Apple issued an update for its High Sierra desktop operating system on Thursday.

Called the “macOS High Sierra 10.13 Supplemental Update,” the new update fixes two dangerous bugs in High Sierra, both of which exposed user passwords in some way.

Naked Security has a great technical explanation of the first bug Apple fixed with the High Sierra update. In the simplest of terms, with the bug, if you created a new APFS (Apple File System) encrypted volume on High Sierra, and set anything at all as the password hint, then your password was stored as the hint. In plain text.

That means anyone could’ve gotten your password simply by clicking on the “Show Hint” button.

Interestingly, if you didn’t choose anything as your password hint, you were safe.

The bug did require an attacker to have physical access to one’s encrypted volume, like a drive on your MacBook or a USB stick. But this is not one of those bugs that requires a highly technical exploit: Apple literally handed out your encrypted disk’s password to everyone, with one click of a mouse.

The bug was discovered by security expert Matheus Mariano on Sept. 27, and the collective response it got from experts was one of disbelief.
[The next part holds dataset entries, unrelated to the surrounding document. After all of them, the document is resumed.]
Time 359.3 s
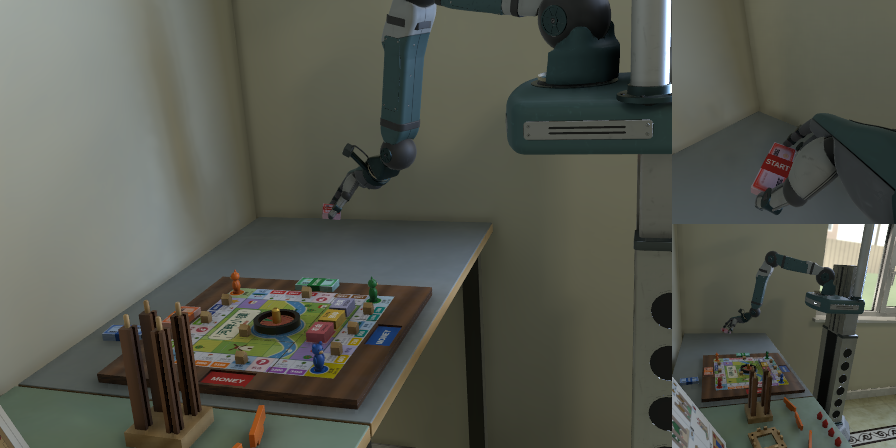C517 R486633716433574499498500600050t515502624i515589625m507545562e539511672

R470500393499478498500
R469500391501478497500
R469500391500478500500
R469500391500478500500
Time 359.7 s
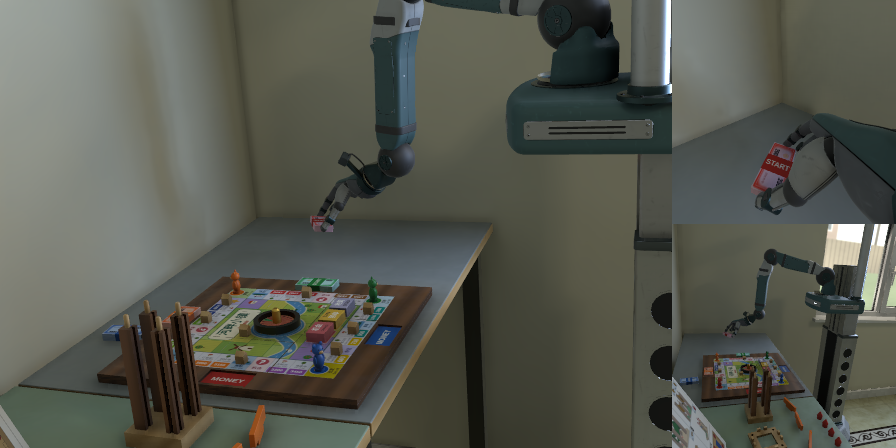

If you have an encrypted APFS volume, check whether your password hint displays your password. If it does, we’ve got more bad news: Fixing this isn’t all that simple.

Per Apple’s official explanation, you need to install the 10.13 High Sierra update from App Store, backup the data from the affected volume, unmount and erase the affected volume, reformat it as new APFS volume, encrypt it, choose a new password (hint optional), and then restore your data to the volume. Ouch.

Additionally, if you used that same password (the one you used for an affected encrypted APFS volume), you should change that as well.

Thursday’s High Sierra update also fixes another nasty High Sierra bug, which we’ve written about in September. That particular issue allowed a malicious attacker to extract all your keychain passwords with an unsigned app.

While we’re glad these bugs are now squashed, we certainly hope we won’t see any such glaring omissions in Apple’s software in the future.